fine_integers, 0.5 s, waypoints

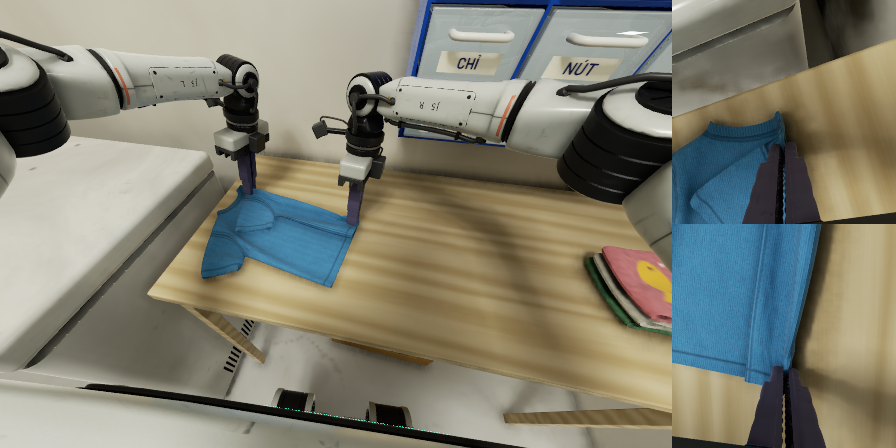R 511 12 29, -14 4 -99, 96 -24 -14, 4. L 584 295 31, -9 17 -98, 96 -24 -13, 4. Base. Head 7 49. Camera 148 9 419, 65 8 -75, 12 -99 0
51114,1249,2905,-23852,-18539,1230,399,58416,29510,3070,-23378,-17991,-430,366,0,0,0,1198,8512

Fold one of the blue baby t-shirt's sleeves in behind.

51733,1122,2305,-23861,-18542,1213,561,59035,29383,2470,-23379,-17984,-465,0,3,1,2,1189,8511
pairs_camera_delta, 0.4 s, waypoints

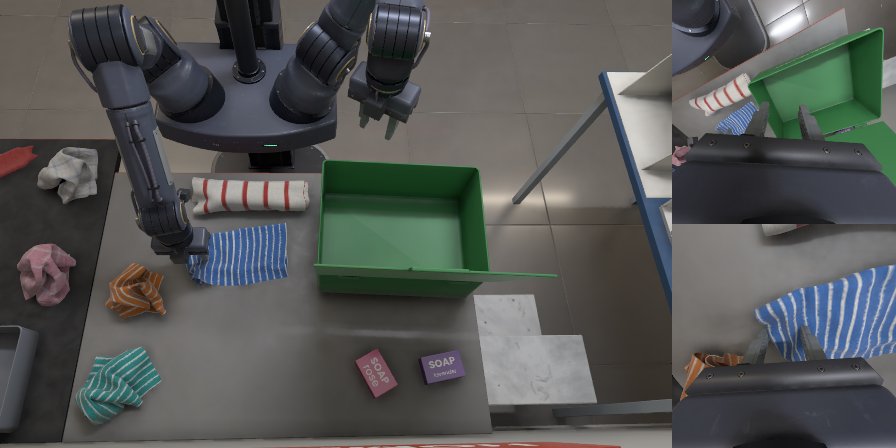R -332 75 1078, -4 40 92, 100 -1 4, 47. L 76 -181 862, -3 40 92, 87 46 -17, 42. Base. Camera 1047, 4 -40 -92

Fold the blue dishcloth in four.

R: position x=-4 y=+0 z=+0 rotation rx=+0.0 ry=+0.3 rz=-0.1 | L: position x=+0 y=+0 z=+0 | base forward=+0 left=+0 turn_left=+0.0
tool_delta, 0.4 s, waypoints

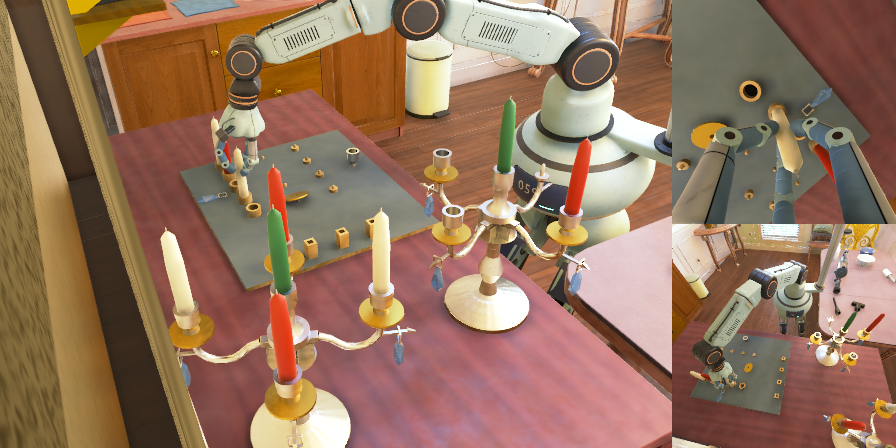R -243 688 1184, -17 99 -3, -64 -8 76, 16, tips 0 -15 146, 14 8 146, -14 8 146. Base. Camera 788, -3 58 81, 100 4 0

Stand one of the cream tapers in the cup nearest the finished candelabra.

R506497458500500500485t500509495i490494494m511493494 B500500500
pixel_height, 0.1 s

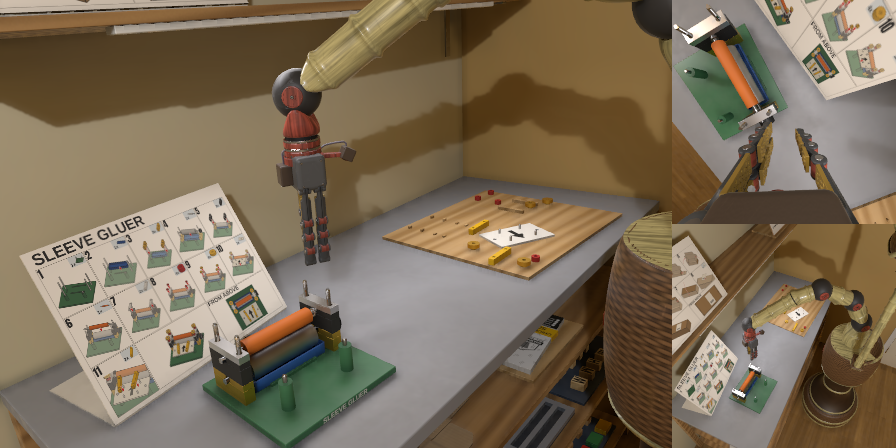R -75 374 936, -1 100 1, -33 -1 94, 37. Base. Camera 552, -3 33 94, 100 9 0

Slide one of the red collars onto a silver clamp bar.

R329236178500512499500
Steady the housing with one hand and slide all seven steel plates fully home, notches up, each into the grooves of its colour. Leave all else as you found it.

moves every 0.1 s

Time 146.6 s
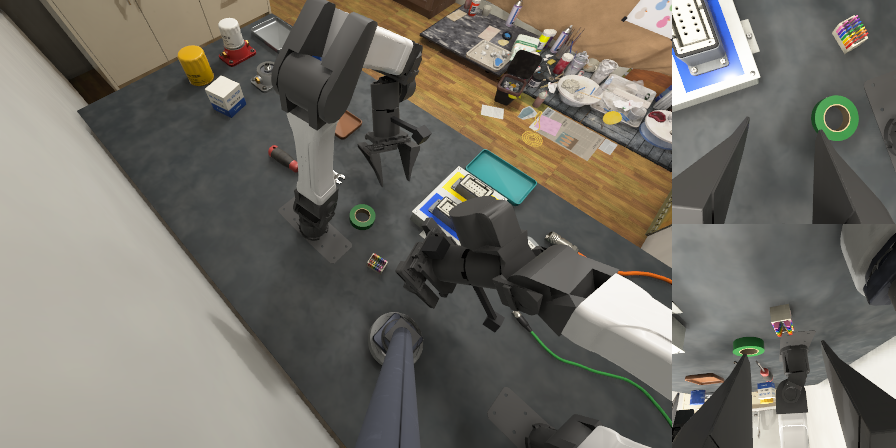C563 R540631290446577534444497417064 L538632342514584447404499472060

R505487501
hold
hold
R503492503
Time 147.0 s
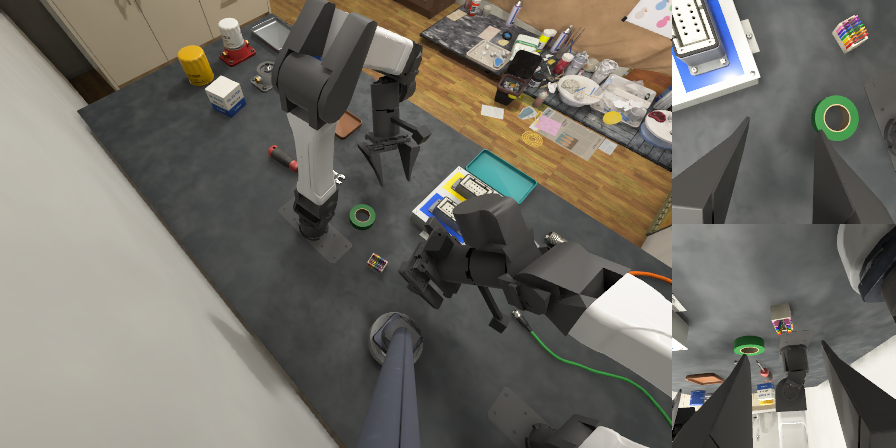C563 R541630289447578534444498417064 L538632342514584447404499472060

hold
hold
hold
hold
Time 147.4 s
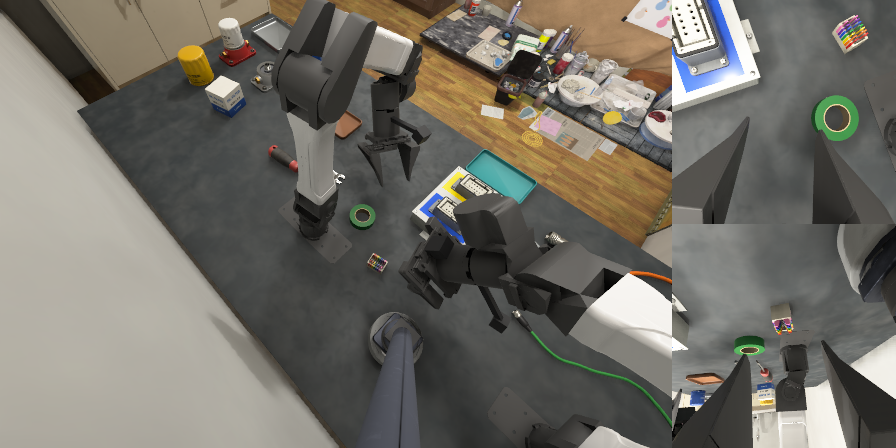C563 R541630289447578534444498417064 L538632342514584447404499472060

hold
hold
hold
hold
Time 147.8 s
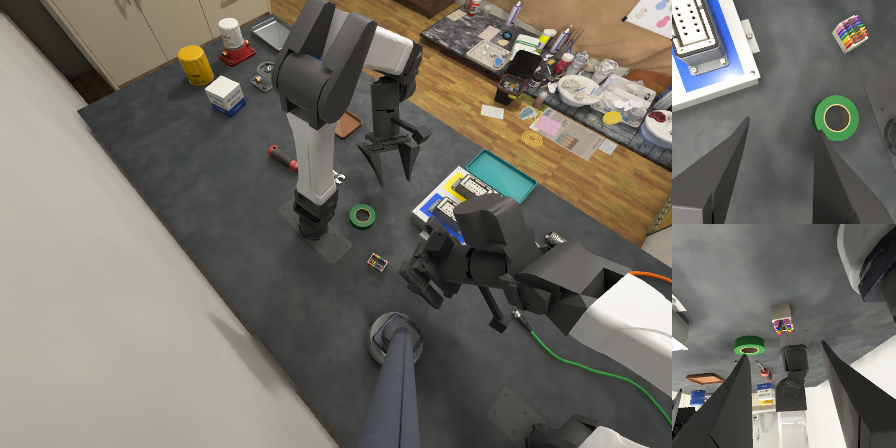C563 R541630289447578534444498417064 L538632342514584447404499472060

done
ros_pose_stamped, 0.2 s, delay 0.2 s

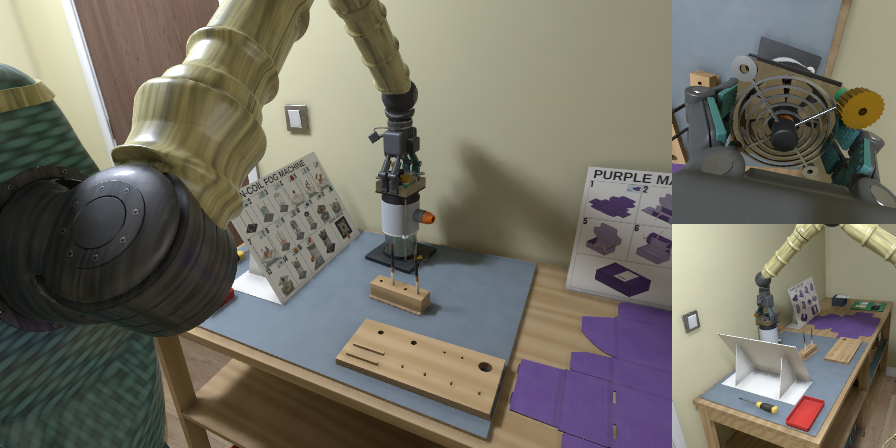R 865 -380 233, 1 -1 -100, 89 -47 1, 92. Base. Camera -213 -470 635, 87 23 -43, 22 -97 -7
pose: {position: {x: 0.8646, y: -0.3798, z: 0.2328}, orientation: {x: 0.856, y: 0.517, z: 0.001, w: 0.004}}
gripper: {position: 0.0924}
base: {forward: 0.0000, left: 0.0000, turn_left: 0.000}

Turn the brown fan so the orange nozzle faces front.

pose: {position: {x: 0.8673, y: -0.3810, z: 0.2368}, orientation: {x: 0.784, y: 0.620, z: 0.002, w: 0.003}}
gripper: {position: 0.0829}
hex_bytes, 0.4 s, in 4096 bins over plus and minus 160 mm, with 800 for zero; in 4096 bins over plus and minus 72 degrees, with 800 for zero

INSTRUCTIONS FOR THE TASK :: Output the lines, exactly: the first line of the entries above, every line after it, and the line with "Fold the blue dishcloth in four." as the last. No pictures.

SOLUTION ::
fine_integers, 0.5 s, waypoints

R 511 12 29, -14 4 -99, 96 -24 -14, 4. L 584 295 31, -9 17 -98, 96 -24 -13, 4. Base. Head 7 49. Camera 148 9 419, 65 8 -75, 12 -99 0
51114,1249,2905,-23852,-18539,1230,399,58416,29510,3070,-23378,-17991,-430,366,0,0,0,1198,8512

Fold one of the blue baby t-shirt's sleeves in behind.

51733,1122,2305,-23861,-18542,1213,561,59035,29383,2470,-23379,-17984,-465,0,3,1,2,1189,8511
pairs_camera_delta, 0.4 s, waypoints

R -332 75 1078, -4 40 92, 100 -1 4, 47. L 76 -181 862, -3 40 92, 87 46 -17, 42. Base. Camera 1047, 4 -40 -92

Fold the blue dishcloth in four.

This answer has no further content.